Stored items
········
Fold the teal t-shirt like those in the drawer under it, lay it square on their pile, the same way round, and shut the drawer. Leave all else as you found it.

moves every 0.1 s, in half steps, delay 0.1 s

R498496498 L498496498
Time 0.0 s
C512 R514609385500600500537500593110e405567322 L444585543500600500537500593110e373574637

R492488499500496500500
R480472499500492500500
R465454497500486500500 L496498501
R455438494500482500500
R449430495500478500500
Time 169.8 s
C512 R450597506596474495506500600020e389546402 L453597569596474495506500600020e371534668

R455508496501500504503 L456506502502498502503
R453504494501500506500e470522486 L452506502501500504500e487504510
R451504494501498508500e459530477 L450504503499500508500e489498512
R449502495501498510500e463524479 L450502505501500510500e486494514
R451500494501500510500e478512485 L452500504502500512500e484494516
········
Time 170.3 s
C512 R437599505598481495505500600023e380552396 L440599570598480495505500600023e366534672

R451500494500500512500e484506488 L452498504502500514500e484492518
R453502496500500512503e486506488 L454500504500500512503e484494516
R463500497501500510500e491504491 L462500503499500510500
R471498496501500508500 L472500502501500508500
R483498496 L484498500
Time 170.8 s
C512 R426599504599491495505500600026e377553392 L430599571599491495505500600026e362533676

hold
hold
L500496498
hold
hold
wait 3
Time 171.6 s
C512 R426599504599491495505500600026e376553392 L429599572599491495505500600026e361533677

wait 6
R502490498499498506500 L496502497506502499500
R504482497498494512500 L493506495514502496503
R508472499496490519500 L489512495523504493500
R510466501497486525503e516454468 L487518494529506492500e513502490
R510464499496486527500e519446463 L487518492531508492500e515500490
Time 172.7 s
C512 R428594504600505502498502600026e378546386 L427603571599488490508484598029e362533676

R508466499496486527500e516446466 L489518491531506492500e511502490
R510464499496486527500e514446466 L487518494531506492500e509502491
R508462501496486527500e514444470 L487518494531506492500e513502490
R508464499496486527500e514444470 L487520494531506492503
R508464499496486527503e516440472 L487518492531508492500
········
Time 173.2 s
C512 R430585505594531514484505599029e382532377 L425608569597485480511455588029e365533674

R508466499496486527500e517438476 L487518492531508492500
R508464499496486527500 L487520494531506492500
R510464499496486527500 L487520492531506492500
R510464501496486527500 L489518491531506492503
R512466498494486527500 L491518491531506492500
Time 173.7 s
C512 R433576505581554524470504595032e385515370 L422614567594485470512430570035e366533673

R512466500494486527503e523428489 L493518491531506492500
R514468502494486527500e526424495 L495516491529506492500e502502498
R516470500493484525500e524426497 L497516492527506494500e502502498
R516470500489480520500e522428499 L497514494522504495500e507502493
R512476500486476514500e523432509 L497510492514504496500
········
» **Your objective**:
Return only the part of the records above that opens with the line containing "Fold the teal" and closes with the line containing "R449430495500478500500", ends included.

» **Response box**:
Fold the teal t-shirt like those in the drawer under it, lay it square on their pile, the same way round, and shut the drawer. Leave all else as you found it.

moves every 0.1 s, in half steps, delay 0.1 s

R498496498 L498496498
Time 0.0 s
C512 R514609385500600500537500593110e405567322 L444585543500600500537500593110e373574637

R492488499500496500500
R480472499500492500500
R465454497500486500500 L496498501
R455438494500482500500
R449430495500478500500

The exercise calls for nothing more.